Naturalmente, el fenómeno no es exclusivo de Chile ni del Frente Amplio. No es raro que, en cuadros fragmentados, sea preferible mirar desde fuera que ejercer el poder. No obstante, la dificultad del FA para habituarse a la nueva situación devela que, en su caso, hay algo adicional. En rigor, las fuentes intelectuales del FA son inservibles a la hora de administrar el Estado. Por mencionar un ejemplo significativo, el énfasis exclusivo en el conflicto dejó de funcionar el 11 de marzo, y nadie se dio el trabajo de procesar la nueva realidad. La posición de Chantal Mouffe ilustra a la perfección el giro. La politóloga belga lleva décadas insistiendo en la dimensión agonística de la política y en la necesidad de poner por delante las discrepancias. Sin embargo, en su reciente visita al país afirmó sin pestañear que “en la situación actual es importante no antagonizar demasiado en Chile” (La Segunda, 7 de diciembre de 2022).
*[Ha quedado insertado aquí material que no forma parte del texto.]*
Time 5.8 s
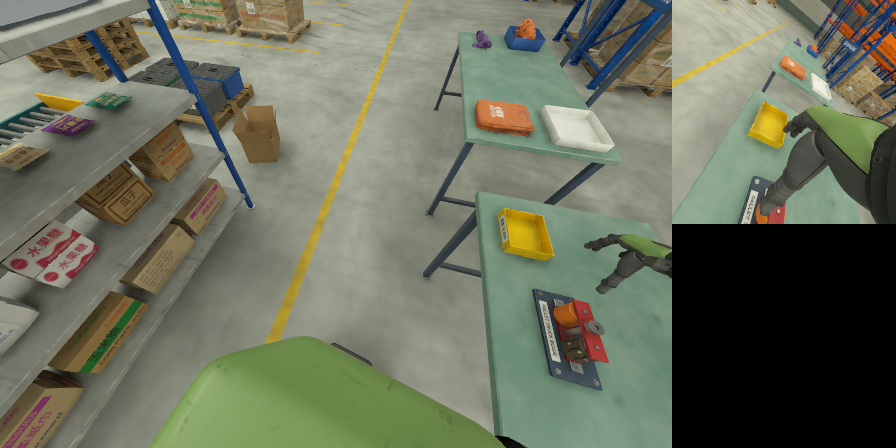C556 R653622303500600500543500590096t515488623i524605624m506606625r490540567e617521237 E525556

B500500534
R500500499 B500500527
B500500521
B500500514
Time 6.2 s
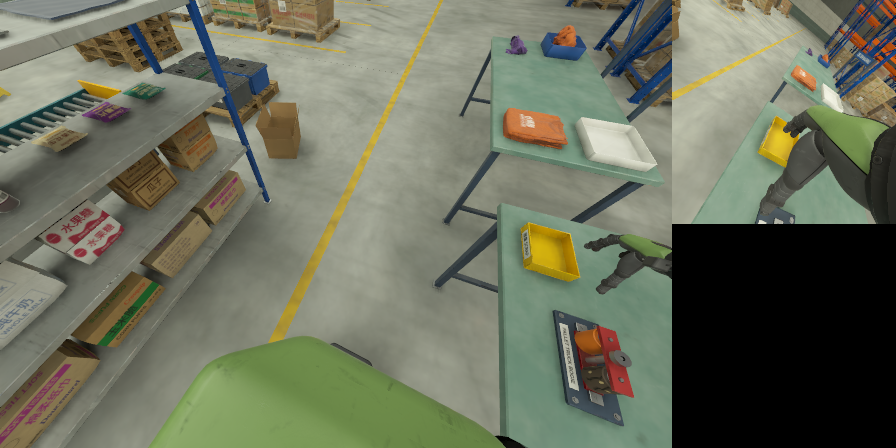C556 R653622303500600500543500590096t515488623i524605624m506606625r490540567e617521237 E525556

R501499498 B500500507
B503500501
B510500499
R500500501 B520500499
La frase pasó desapercibida, pero fue un acto despiadado de abdicación intelectual, como diciendo: ojalá nadie se haya tomado demasiado en serio las cosas que escribo.

Por otro lado, la posición puramente crítica, de resistencia al poder —inspirada en los trabajos de Foucault—, tampoco resulta pertinente desde la cabeza del Estado. Si acaso es cierto que el Estado opresor es un macho violador (como repetían Lastesis), y si evadir es otra forma de luchar, entonces gobernar se vuelve una tarea imposible. El FA no posee una teoría del poder ni una teoría del Estado y, en esas condiciones, no sabe qué hacer con una estructura que considera ilegítima. Si el Socialismo Democrático ha asumido tantas posiciones clave del Ejecutivo ha sido simplemente porque el FA no sabía qué hacer con ellas, y las ha abandonado. Nadie del FA puede —ni quiere— ser ministro del Interior.
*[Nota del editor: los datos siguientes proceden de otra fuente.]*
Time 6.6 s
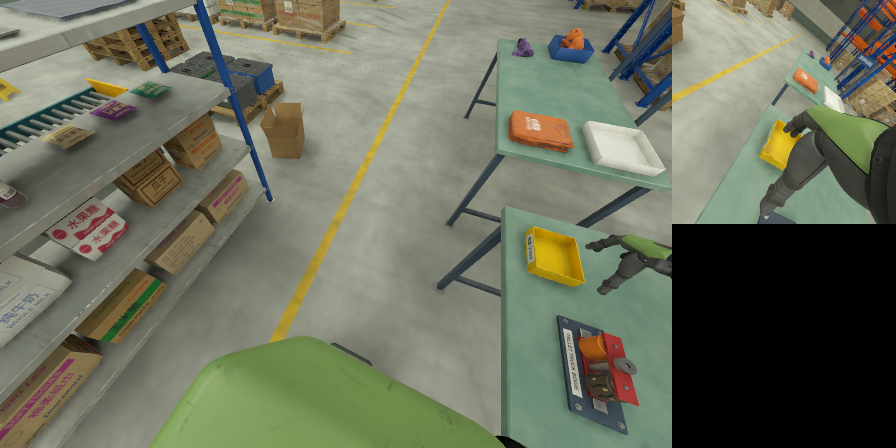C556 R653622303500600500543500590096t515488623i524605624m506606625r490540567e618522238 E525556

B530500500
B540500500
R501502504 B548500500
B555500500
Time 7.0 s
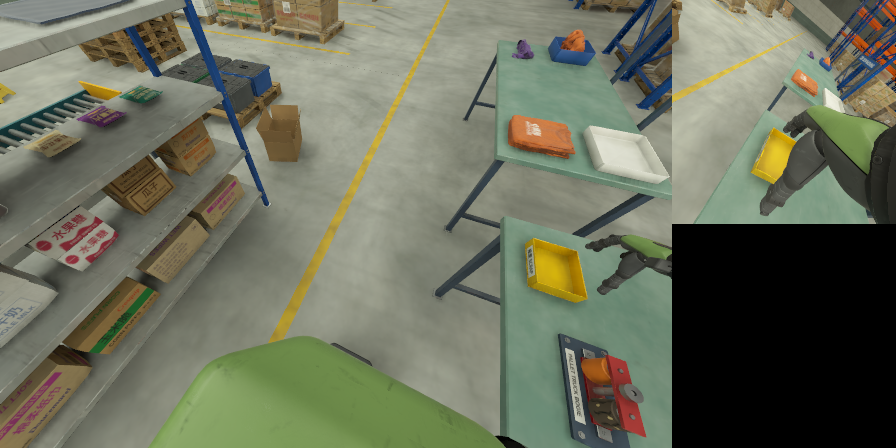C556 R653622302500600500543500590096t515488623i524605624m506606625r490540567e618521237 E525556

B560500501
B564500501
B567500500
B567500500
Las dificultades mencionadas dan cuenta de los laberintos que tienen atrapada a la nueva izquierda. Acostumbrada a la lógica de la performance, no encuentra su lugar en el crudo mundo del poder. De hecho, no es casual que las Relaciones Exteriores se hayan vuelto conflictivas, pues los gestos puramente performativos se han refugiado en ese lugar. Solo allí pueden seguirse realizando desplantes simbólicos, pues sus consecuencias no son inmediatas (supongo que la degradación más o menos implícita de la canciller Urrejola es un daño colateral). Las manidas quejas contra el TPP11, la negociación con la Unión Europea, el impasse con el embajador de Israel, y el extraño anuncio de la embajada en Palestina, todo esto responde a la misma insatisfacción: ¿quedará algún área en la que podamos hacer aquello que soñábamos? ¿O estamos reducidos a la más absoluta de las impotencias?
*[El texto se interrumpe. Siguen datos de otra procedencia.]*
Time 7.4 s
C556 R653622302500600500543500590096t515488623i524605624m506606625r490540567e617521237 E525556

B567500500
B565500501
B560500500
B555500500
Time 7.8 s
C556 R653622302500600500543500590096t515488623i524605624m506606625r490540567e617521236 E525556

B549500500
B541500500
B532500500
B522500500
Gabriel Boric encarna de modo prístino las contradicciones del FA, que están bien graficadas en sus personajes antinómicos de primera y segunda vuelta. Cada señal que entrega en una dirección es seguida de una señal contraria; y, apenas toma algo de altura, vuelve muy pronto a sus reflejos más elementales, como si no pudiera conformarse con las limitaciones del poder presidencial. El mandatario y el FA están en el peor de los mundos: tienen poder, pero no saben en qué consiste. Dado que la naturaleza aborrece el vacío, el FA está condenado a ser fagocitado ideológicamente por otros grupos; y, a estas alturas, solo le cabe escoger por quién prefiere ser absorbido. Tal es el destino de las fuerzas que han escogido actuar sin contar con la debida reflexión.